Привычного мешка, набитого неподъемной виной, растерянностью и страхом, за плечами нет — его нет уже несколько суток, с тех пор как Ярик предложил свою помощь, дружбу, любовь, себя… Умудрившись вместить все это в короткую невинную фразу.
На сердце просто и радостно, как в давно забытом детстве.
Позади раздается шорох кустов, резко оборачиваюсь и вижу Ярика — безмятежная улыбка, глаза невероятного оттенка янтаря, ямочки на щеках и веснушки на переносице невыносимо милы.
Он вынимает из-за спины венок из одуванчиков и надевает мне на голову.
В памяти взвиваются яркие болезненные ассоциации — застывший в вечности взгляд цвета моря и точно такой же венок — последний подарок для моей первой любви…
— Я не очень люблю их, — признаюсь тихо, и Ярик кивает:
— Конечно, они не шикарные. Но, блин, посмотри, как они тянутся к солнцу! Они мало живут — быстро старятся, распадаются на части и умирают, так и не долетев до него. Но каждой весной возрождаются снова и становятся маленькими солнцами. И… как же они тебе идут…

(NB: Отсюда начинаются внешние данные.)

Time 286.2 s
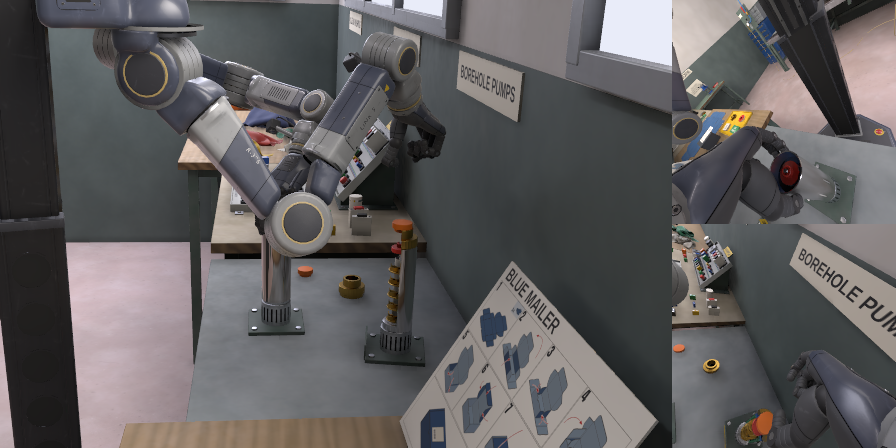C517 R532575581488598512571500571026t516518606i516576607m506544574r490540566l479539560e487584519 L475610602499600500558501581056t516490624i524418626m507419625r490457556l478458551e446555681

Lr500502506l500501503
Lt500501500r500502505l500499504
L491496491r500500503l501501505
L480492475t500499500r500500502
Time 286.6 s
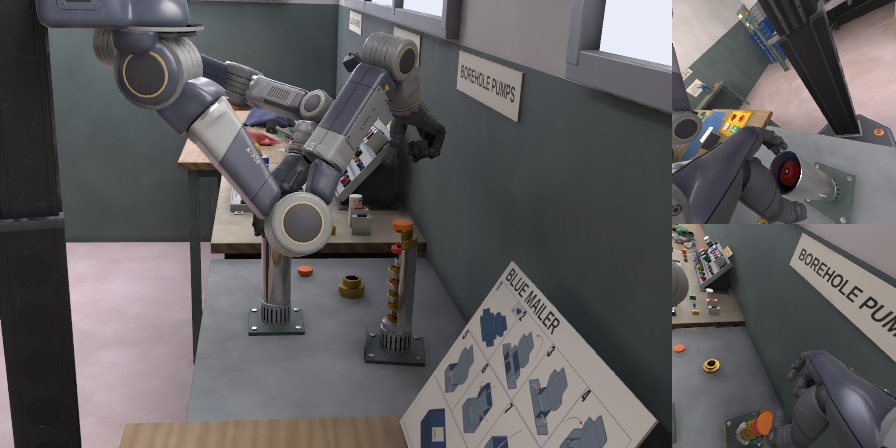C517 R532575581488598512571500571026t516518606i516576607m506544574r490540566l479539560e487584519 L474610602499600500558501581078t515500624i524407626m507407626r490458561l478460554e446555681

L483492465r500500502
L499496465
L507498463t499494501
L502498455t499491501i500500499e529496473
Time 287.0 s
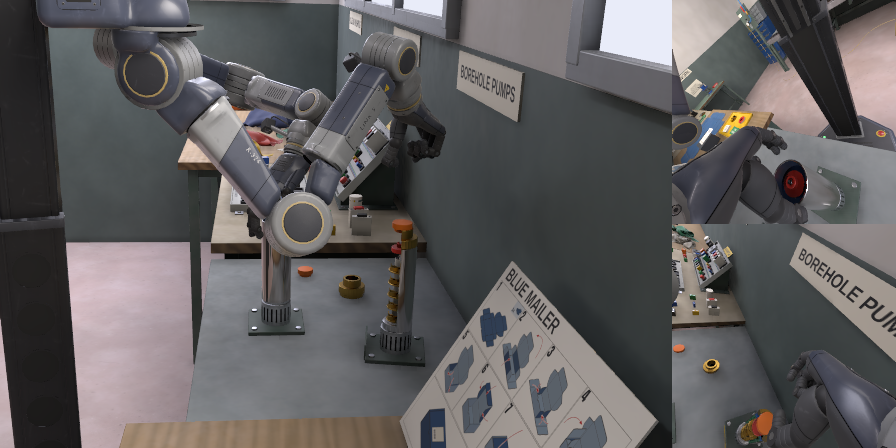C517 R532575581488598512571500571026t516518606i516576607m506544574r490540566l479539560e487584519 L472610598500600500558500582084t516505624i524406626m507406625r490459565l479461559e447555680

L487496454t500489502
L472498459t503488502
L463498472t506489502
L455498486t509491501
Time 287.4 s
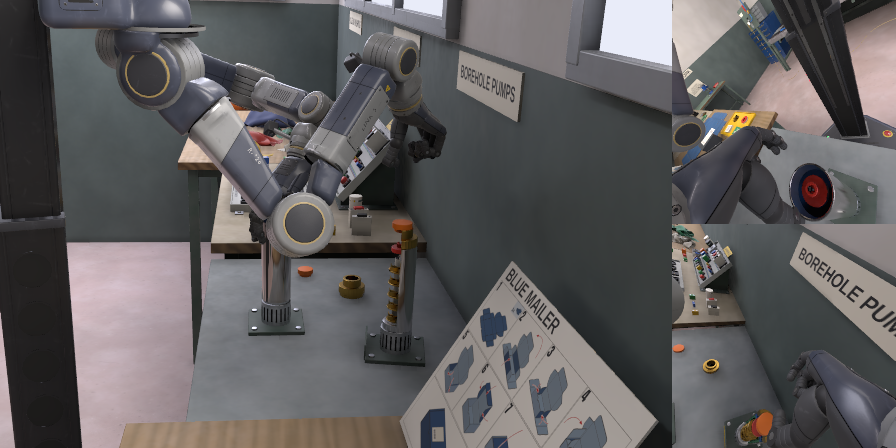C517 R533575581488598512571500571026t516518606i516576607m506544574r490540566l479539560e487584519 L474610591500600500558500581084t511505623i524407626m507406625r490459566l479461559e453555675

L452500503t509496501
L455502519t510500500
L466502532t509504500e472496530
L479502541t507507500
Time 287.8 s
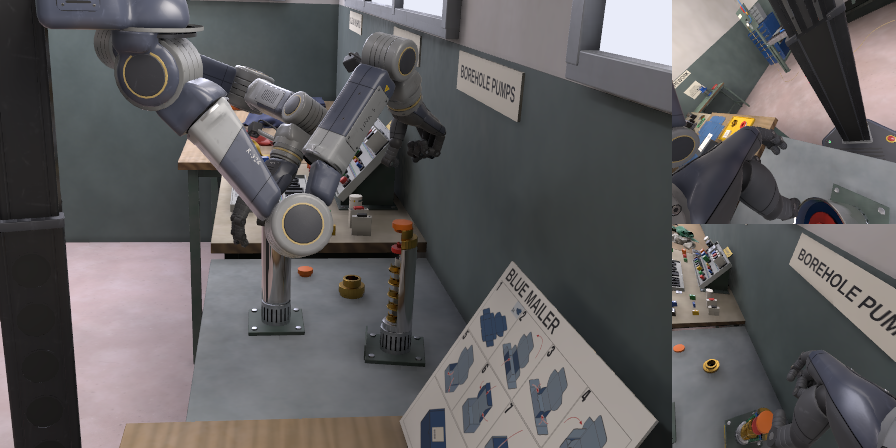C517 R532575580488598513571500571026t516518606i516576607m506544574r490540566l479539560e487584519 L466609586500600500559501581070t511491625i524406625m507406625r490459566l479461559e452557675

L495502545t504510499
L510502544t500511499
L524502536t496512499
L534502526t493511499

Горячие слезы подкатывают к горлу, но я улыбаюсь. Счастье, благодарность и дикая боль сплетаются в тугой клубок — мы расцепились всего пару часов назад, но я уже боюсь его потерять и дрожу от одиночества и холода.
Ярик подходит вплотную, стискивает меня в объятиях и целует в макушку:
— Как ты?
— У меня все болит… — шепчу с придыханием и наблюдаю за его реакцией. Мне нравится его смущать, но не тут-то было — на прекрасном лице нет и намека на стыд.
— Хочешь подую? — усмехается он, и я подвисаю. Ему чертовски идет порок. Я испортила почти святого мальчика и ничуть не сожалею о содеянном, как бы меня это ни характеризовало.
— Скажи, когда ты успел так низко пасть? — бормочу сконфуженно, а потом мы целуемся по-настоящему — страстно и бешено, так, что не хватает воздуха и закладывает уши.